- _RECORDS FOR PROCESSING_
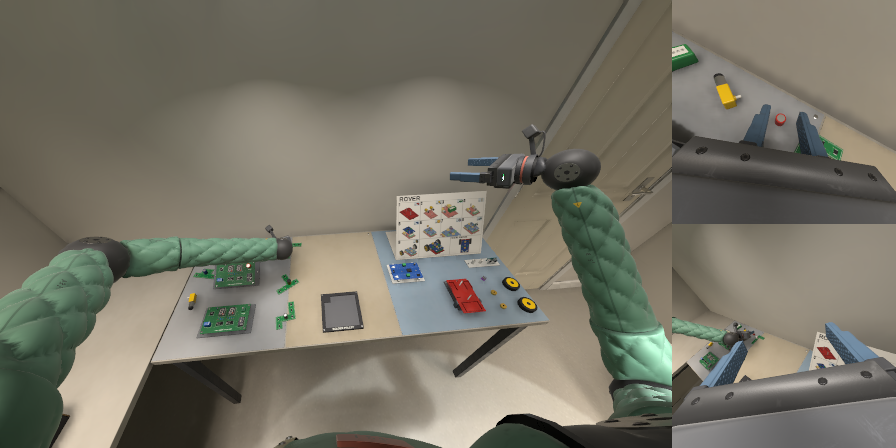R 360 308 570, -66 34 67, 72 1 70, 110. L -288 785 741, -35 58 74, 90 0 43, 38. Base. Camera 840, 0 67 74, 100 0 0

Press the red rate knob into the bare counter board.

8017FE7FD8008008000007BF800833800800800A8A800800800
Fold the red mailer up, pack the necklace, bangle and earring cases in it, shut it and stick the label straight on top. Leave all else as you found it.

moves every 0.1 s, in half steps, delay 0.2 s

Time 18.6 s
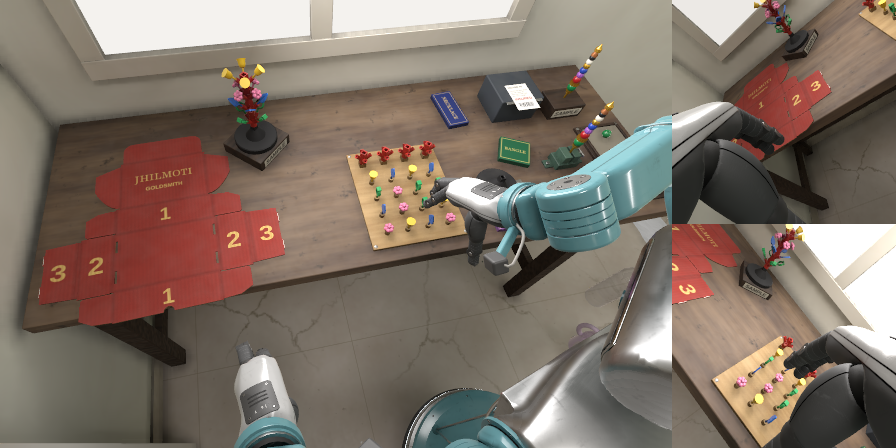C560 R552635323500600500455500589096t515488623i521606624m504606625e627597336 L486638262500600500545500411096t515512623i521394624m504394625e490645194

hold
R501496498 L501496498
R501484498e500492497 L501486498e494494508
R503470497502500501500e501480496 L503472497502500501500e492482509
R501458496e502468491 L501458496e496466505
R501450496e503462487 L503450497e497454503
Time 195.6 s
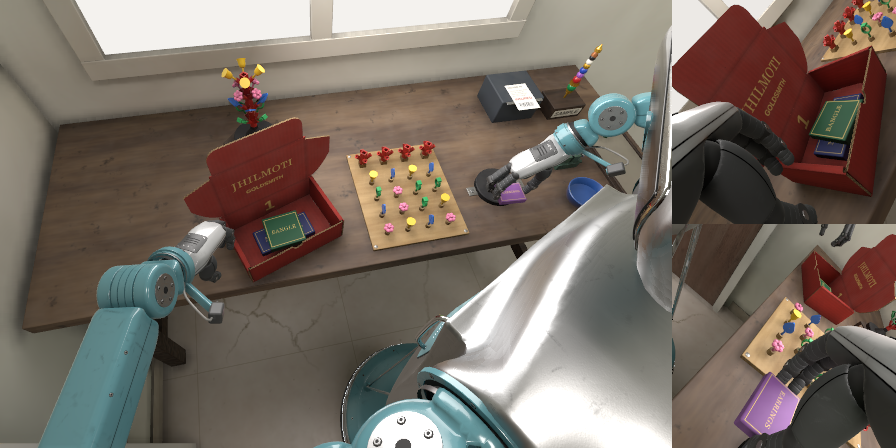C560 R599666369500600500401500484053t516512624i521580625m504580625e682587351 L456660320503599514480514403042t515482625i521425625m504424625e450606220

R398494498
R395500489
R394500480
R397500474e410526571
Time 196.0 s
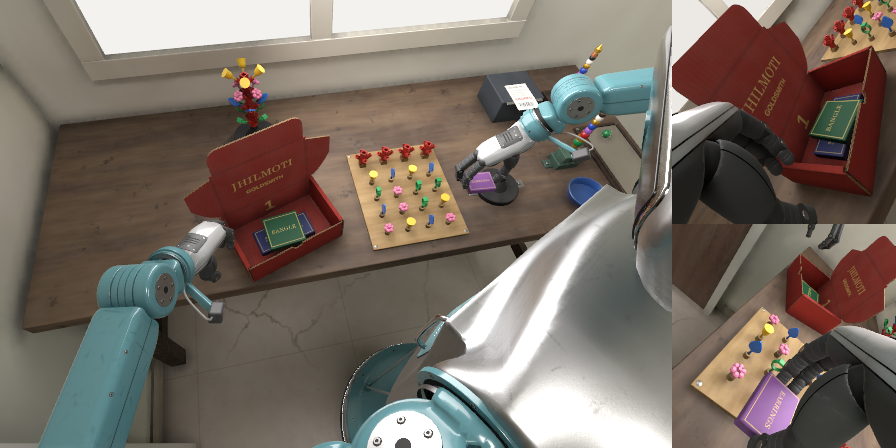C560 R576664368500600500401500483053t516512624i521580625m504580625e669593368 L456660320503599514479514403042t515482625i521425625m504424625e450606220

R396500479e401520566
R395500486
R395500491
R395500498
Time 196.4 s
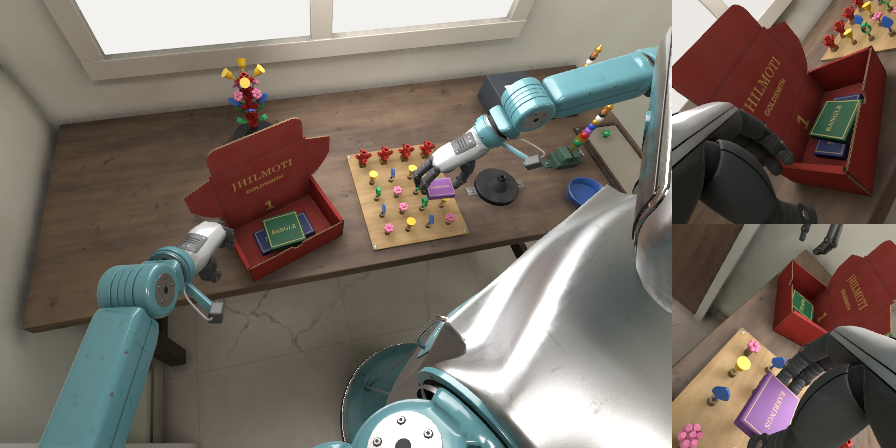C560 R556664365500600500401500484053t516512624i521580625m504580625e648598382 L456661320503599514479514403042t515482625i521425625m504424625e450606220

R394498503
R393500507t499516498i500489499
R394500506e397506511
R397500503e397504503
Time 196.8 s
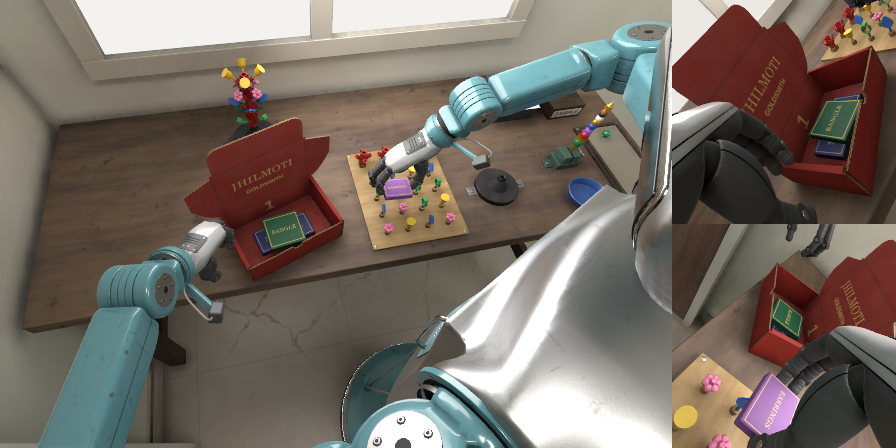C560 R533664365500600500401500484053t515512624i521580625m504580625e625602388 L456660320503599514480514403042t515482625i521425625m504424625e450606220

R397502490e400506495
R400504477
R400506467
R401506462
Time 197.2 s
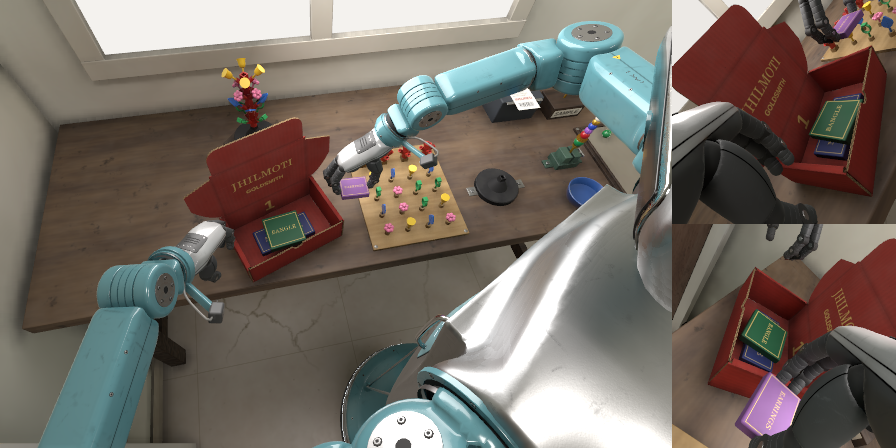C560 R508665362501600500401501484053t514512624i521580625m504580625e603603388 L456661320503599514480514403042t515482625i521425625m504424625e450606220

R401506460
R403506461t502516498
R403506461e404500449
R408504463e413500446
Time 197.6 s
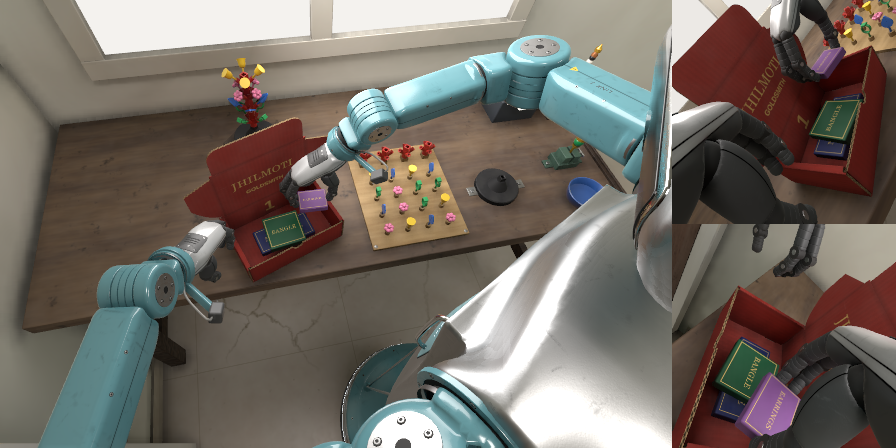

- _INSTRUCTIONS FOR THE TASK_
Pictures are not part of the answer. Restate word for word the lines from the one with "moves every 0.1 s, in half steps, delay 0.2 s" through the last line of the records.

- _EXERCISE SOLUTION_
moves every 0.1 s, in half steps, delay 0.2 s

Time 18.6 s
C560 R552635323500600500455500589096t515488623i521606624m504606625e627597336 L486638262500600500545500411096t515512623i521394624m504394625e490645194

hold
R501496498 L501496498
R501484498e500492497 L501486498e494494508
R503470497502500501500e501480496 L503472497502500501500e492482509
R501458496e502468491 L501458496e496466505
R501450496e503462487 L503450497e497454503
Time 195.6 s
C560 R599666369500600500401500484053t516512624i521580625m504580625e682587351 L456660320503599514480514403042t515482625i521425625m504424625e450606220

R398494498
R395500489
R394500480
R397500474e410526571
Time 196.0 s
C560 R576664368500600500401500483053t516512624i521580625m504580625e669593368 L456660320503599514479514403042t515482625i521425625m504424625e450606220

R396500479e401520566
R395500486
R395500491
R395500498
Time 196.4 s
C560 R556664365500600500401500484053t516512624i521580625m504580625e648598382 L456661320503599514479514403042t515482625i521425625m504424625e450606220

R394498503
R393500507t499516498i500489499
R394500506e397506511
R397500503e397504503
Time 196.8 s
C560 R533664365500600500401500484053t515512624i521580625m504580625e625602388 L456660320503599514480514403042t515482625i521425625m504424625e450606220

R397502490e400506495
R400504477
R400506467
R401506462
Time 197.2 s
C560 R508665362501600500401501484053t514512624i521580625m504580625e603603388 L456661320503599514480514403042t515482625i521425625m504424625e450606220

R401506460
R403506461t502516498
R403506461e404500449
R408504463e413500446
Time 197.6 s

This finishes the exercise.